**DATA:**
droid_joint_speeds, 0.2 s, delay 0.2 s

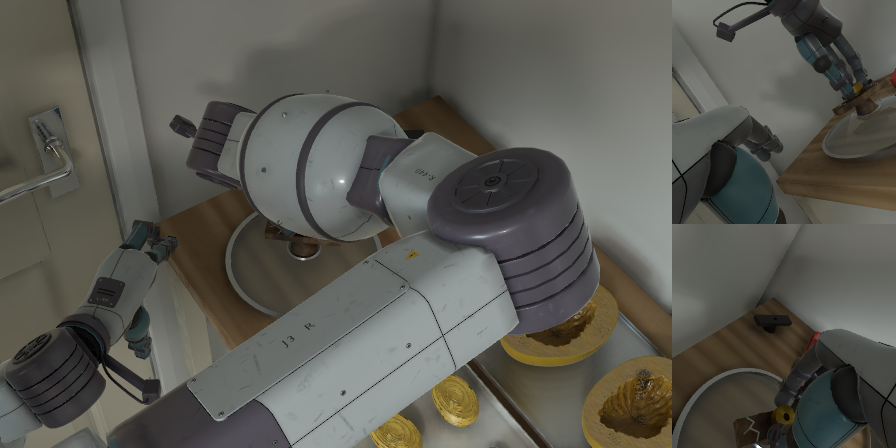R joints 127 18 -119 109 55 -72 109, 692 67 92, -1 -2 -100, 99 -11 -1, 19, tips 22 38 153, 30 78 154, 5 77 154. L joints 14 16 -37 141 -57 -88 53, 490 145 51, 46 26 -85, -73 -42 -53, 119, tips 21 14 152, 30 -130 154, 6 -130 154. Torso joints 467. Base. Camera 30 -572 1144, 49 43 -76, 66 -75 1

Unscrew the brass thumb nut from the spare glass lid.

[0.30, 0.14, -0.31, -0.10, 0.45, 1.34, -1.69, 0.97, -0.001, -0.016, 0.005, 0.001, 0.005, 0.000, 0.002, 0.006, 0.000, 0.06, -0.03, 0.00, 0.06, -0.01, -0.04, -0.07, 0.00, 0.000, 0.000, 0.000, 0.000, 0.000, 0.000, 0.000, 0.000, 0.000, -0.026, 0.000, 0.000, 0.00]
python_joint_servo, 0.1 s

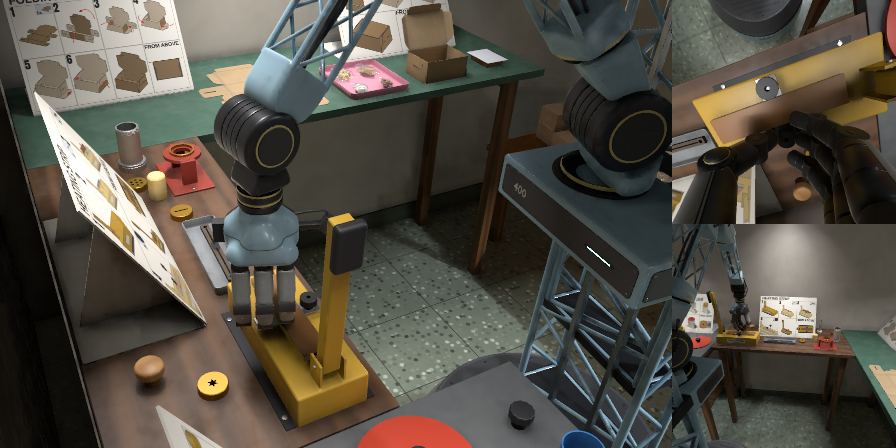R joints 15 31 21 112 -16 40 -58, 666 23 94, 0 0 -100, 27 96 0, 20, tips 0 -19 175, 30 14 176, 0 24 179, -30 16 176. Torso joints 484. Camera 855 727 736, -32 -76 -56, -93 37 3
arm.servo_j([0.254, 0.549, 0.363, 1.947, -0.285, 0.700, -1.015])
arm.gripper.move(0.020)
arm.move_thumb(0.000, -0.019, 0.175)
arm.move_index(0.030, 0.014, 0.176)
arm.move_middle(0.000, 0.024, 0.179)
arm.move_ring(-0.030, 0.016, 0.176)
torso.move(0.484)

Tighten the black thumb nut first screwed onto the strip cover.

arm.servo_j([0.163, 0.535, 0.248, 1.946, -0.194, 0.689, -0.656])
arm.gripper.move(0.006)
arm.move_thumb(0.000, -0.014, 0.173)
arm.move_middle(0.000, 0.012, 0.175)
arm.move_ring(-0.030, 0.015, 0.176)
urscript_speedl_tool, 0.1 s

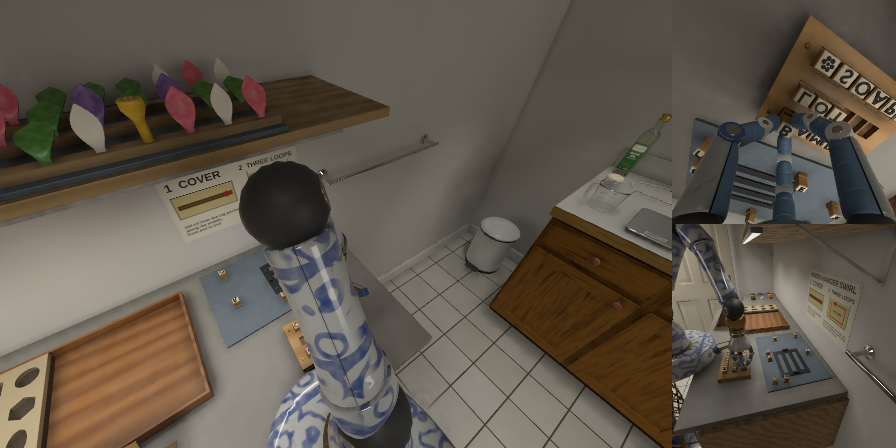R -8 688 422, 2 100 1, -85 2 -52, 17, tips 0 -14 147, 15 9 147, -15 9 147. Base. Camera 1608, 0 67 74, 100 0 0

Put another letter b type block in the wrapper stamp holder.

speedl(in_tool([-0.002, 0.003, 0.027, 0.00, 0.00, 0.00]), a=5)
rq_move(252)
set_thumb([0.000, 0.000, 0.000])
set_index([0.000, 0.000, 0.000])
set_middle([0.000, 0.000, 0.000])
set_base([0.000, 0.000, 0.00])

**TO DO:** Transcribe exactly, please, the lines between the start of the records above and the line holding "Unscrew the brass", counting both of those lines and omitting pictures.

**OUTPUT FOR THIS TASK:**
droid_joint_speeds, 0.2 s, delay 0.2 s

R joints 127 18 -119 109 55 -72 109, 692 67 92, -1 -2 -100, 99 -11 -1, 19, tips 22 38 153, 30 78 154, 5 77 154. L joints 14 16 -37 141 -57 -88 53, 490 145 51, 46 26 -85, -73 -42 -53, 119, tips 21 14 152, 30 -130 154, 6 -130 154. Torso joints 467. Base. Camera 30 -572 1144, 49 43 -76, 66 -75 1

Unscrew the brass thumb nut from the spare glass lid.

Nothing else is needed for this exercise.